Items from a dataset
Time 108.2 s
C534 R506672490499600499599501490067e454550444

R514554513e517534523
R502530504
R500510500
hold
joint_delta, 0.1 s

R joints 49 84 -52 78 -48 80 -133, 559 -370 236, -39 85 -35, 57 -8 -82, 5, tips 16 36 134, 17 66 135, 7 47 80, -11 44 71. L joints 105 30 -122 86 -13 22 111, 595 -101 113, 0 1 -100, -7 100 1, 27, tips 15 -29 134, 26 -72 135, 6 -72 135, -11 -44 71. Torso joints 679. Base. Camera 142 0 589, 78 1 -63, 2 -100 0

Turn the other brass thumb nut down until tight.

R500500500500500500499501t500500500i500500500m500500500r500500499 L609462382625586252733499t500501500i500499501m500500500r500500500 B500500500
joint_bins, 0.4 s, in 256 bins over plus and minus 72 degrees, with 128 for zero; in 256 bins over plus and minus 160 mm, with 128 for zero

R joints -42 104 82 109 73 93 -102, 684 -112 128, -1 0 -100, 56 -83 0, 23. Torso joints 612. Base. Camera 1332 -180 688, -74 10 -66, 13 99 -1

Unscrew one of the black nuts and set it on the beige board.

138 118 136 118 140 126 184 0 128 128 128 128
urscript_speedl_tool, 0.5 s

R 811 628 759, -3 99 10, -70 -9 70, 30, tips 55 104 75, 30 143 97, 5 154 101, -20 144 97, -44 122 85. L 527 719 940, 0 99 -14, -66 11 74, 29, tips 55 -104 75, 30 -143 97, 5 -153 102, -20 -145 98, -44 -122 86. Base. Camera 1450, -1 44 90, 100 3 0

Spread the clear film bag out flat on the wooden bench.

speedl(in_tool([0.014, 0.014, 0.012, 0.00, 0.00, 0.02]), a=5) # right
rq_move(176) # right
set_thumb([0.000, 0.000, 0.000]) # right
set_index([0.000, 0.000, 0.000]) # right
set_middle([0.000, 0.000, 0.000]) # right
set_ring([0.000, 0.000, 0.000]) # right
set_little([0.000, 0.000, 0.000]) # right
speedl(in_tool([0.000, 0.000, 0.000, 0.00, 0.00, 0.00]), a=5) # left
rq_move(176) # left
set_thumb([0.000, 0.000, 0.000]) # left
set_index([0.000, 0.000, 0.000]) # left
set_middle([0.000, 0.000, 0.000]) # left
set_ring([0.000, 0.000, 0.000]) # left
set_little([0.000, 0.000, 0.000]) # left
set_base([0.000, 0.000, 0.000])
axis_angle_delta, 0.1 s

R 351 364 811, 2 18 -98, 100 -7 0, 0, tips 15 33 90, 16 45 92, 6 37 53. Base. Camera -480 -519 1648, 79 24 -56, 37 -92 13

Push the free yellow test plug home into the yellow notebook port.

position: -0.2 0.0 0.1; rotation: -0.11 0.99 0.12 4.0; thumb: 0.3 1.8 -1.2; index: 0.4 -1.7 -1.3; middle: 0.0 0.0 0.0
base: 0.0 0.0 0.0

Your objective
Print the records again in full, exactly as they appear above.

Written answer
Time 108.2 s
C534 R506672490499600499599501490067e454550444

R514554513e517534523
R502530504
R500510500
hold
joint_delta, 0.1 s

R joints 49 84 -52 78 -48 80 -133, 559 -370 236, -39 85 -35, 57 -8 -82, 5, tips 16 36 134, 17 66 135, 7 47 80, -11 44 71. L joints 105 30 -122 86 -13 22 111, 595 -101 113, 0 1 -100, -7 100 1, 27, tips 15 -29 134, 26 -72 135, 6 -72 135, -11 -44 71. Torso joints 679. Base. Camera 142 0 589, 78 1 -63, 2 -100 0

Turn the other brass thumb nut down until tight.

R500500500500500500499501t500500500i500500500m500500500r500500499 L609462382625586252733499t500501500i500499501m500500500r500500500 B500500500
joint_bins, 0.4 s, in 256 bins over plus and minus 72 degrees, with 128 for zero; in 256 bins over plus and minus 160 mm, with 128 for zero

R joints -42 104 82 109 73 93 -102, 684 -112 128, -1 0 -100, 56 -83 0, 23. Torso joints 612. Base. Camera 1332 -180 688, -74 10 -66, 13 99 -1

Unscrew one of the black nuts and set it on the beige board.

138 118 136 118 140 126 184 0 128 128 128 128
urscript_speedl_tool, 0.5 s

R 811 628 759, -3 99 10, -70 -9 70, 30, tips 55 104 75, 30 143 97, 5 154 101, -20 144 97, -44 122 85. L 527 719 940, 0 99 -14, -66 11 74, 29, tips 55 -104 75, 30 -143 97, 5 -153 102, -20 -145 98, -44 -122 86. Base. Camera 1450, -1 44 90, 100 3 0

Spread the clear film bag out flat on the wooden bench.

speedl(in_tool([0.014, 0.014, 0.012, 0.00, 0.00, 0.02]), a=5) # right
rq_move(176) # right
set_thumb([0.000, 0.000, 0.000]) # right
set_index([0.000, 0.000, 0.000]) # right
set_middle([0.000, 0.000, 0.000]) # right
set_ring([0.000, 0.000, 0.000]) # right
set_little([0.000, 0.000, 0.000]) # right
speedl(in_tool([0.000, 0.000, 0.000, 0.00, 0.00, 0.00]), a=5) # left
rq_move(176) # left
set_thumb([0.000, 0.000, 0.000]) # left
set_index([0.000, 0.000, 0.000]) # left
set_middle([0.000, 0.000, 0.000]) # left
set_ring([0.000, 0.000, 0.000]) # left
set_little([0.000, 0.000, 0.000]) # left
set_base([0.000, 0.000, 0.000])
axis_angle_delta, 0.1 s

R 351 364 811, 2 18 -98, 100 -7 0, 0, tips 15 33 90, 16 45 92, 6 37 53. Base. Camera -480 -519 1648, 79 24 -56, 37 -92 13

Push the free yellow test plug home into the yellow notebook port.

position: -0.2 0.0 0.1; rotation: -0.11 0.99 0.12 4.0; thumb: 0.3 1.8 -1.2; index: 0.4 -1.7 -1.3; middle: 0.0 0.0 0.0
base: 0.0 0.0 0.0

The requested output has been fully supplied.